A group from the UK and the US combined a genome-wide association study with immunophenotyping in hundreds of twins to get a look at the genetic architecture underlying the human immune system. Based on tens of thousands of immune traits assessed in nearly 500 females from identical or non-identical twin pairs, the researchers examined the heritability of various immune traits, verifying these patterns with data for 172 more female participants from the twin pairs. From there, they did a GWAS focused on the top 151 heritable immune traits, narrowing in on SNPs at 11 loci that appeared to explain more than a third of the variability that exists for 19 immune-related traits.
Researchers from Columbia University, the University of Southern California, and elsewhere used targeted mutations to look at the consequences that DNA sequence has on the molecule's shape. The team focused on the Hox protein-DNA binding system, introducing mutations at specific residues and tracking their binding effects. Based on their findings, the study's authors conclude that "transcription factors directly use shape readout for protein-DNA recognition," prompting them to argue that "in silico prediction of DNA binding specificities will benefit by taking DNA structural features into consideration."

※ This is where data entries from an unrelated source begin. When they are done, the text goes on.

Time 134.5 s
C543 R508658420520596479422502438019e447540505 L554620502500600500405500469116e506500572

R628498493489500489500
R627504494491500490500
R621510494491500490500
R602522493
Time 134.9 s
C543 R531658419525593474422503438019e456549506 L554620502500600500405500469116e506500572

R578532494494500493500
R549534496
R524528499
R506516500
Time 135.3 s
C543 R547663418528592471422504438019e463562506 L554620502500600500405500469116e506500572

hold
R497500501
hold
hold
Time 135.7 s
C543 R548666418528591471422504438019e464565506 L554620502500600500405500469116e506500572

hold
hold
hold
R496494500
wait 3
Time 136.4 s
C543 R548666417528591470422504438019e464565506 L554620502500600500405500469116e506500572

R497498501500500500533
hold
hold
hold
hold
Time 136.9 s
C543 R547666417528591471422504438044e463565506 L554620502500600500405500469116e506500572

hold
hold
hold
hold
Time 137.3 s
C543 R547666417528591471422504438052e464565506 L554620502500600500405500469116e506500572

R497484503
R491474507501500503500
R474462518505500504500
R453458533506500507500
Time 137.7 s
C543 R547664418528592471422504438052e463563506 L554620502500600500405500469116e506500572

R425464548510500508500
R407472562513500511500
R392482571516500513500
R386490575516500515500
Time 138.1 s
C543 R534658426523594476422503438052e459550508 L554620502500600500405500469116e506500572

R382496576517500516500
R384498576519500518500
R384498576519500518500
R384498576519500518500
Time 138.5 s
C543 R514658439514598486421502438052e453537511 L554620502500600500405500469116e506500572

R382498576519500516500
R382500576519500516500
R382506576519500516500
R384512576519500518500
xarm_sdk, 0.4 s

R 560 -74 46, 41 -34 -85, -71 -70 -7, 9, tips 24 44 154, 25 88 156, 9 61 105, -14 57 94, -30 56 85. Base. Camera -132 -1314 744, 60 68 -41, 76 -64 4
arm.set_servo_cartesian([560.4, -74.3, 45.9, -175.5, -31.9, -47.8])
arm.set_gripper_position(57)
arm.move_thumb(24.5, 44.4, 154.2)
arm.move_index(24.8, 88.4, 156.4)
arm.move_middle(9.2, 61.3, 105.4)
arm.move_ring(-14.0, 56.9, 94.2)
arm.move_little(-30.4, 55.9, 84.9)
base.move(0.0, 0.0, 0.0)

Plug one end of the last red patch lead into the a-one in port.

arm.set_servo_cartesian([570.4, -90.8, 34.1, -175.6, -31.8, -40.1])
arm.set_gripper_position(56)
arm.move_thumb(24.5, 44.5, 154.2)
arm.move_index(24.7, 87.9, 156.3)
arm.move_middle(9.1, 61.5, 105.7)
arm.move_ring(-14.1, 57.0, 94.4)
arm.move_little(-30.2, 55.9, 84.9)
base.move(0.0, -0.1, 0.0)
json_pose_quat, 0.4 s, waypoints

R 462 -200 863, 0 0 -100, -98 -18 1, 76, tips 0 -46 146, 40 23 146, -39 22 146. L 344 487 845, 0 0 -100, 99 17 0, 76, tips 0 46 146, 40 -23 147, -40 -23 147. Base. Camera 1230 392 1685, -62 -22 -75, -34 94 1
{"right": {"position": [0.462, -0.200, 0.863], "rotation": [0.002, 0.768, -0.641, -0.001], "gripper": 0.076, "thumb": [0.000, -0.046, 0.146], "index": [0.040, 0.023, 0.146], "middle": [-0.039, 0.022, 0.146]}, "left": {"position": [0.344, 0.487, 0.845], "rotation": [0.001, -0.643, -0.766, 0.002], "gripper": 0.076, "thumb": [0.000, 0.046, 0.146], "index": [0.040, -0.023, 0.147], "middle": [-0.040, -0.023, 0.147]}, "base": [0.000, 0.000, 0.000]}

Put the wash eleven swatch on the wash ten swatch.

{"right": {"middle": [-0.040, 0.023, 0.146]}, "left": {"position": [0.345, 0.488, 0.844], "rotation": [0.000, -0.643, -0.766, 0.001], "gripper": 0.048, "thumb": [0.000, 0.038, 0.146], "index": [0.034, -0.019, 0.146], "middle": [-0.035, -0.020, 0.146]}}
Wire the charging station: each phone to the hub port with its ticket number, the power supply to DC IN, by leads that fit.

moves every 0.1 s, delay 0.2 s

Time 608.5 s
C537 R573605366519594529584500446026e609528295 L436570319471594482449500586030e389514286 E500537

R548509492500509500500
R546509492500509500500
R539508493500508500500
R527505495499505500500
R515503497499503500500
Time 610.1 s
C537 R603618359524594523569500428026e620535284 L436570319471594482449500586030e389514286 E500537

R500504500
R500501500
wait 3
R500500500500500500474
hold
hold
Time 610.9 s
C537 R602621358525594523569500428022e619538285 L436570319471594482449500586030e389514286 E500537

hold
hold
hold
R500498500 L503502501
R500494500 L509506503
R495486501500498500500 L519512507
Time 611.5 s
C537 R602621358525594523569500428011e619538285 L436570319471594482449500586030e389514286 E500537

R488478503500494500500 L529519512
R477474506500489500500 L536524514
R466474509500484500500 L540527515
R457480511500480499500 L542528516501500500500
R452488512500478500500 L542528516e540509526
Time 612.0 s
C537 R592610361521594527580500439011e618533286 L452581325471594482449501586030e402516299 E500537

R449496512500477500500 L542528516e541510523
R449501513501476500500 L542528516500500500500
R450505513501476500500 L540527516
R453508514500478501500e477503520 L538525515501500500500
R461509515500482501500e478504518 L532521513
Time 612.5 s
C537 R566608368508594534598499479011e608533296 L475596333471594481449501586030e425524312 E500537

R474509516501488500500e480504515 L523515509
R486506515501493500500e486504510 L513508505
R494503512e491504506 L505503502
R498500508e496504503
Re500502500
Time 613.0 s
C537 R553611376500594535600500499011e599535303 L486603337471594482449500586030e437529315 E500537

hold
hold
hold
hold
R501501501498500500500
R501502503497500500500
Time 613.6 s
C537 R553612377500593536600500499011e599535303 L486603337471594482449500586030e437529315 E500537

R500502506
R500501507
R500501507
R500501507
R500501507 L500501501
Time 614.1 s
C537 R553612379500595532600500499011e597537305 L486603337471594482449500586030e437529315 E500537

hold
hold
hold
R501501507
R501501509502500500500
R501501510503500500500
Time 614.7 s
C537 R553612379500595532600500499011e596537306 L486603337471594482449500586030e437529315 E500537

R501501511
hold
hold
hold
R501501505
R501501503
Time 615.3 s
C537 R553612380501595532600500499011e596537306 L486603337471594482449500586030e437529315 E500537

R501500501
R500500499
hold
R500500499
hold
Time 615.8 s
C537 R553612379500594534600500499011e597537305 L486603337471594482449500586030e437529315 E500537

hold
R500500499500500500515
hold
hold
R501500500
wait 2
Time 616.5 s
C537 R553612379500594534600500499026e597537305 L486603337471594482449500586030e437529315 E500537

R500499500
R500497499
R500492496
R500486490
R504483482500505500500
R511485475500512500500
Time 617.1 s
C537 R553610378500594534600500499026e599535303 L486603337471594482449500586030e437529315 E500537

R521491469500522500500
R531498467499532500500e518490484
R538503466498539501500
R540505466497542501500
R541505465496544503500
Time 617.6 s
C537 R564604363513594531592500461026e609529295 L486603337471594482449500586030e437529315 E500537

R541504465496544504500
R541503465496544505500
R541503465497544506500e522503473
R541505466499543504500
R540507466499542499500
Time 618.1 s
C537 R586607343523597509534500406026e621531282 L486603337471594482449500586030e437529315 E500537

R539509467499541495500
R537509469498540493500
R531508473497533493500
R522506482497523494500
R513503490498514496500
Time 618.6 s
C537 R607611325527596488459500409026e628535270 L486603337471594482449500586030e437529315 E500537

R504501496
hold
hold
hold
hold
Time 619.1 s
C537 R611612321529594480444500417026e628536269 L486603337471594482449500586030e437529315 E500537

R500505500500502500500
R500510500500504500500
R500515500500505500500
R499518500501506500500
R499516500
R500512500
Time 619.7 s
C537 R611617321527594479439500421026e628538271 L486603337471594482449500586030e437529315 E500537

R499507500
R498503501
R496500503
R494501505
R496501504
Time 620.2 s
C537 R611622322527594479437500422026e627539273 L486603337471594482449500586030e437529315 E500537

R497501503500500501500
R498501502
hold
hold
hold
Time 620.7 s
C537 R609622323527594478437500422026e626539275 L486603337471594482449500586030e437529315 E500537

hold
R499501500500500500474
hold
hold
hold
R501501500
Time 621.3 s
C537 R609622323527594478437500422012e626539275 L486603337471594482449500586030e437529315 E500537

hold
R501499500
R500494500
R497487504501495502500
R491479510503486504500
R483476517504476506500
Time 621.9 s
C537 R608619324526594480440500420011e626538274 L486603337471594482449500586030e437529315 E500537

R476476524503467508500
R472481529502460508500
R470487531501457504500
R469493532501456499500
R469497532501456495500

A Rockefeller University-led team found evidence of sequestration of the liver-specific microRNA miR-122 by the hepatitis C virus during infection. Using high-throughput sequencing and crosslinking immunoprecipitation experiments, together with single cell expression reporters, the team determined that the hepatitis C virus nabs miR-122, a miRNA it needs for replication. That, in turn, appears to de-repress transcript targets that are normally targeted and kept inactive by the miRNA.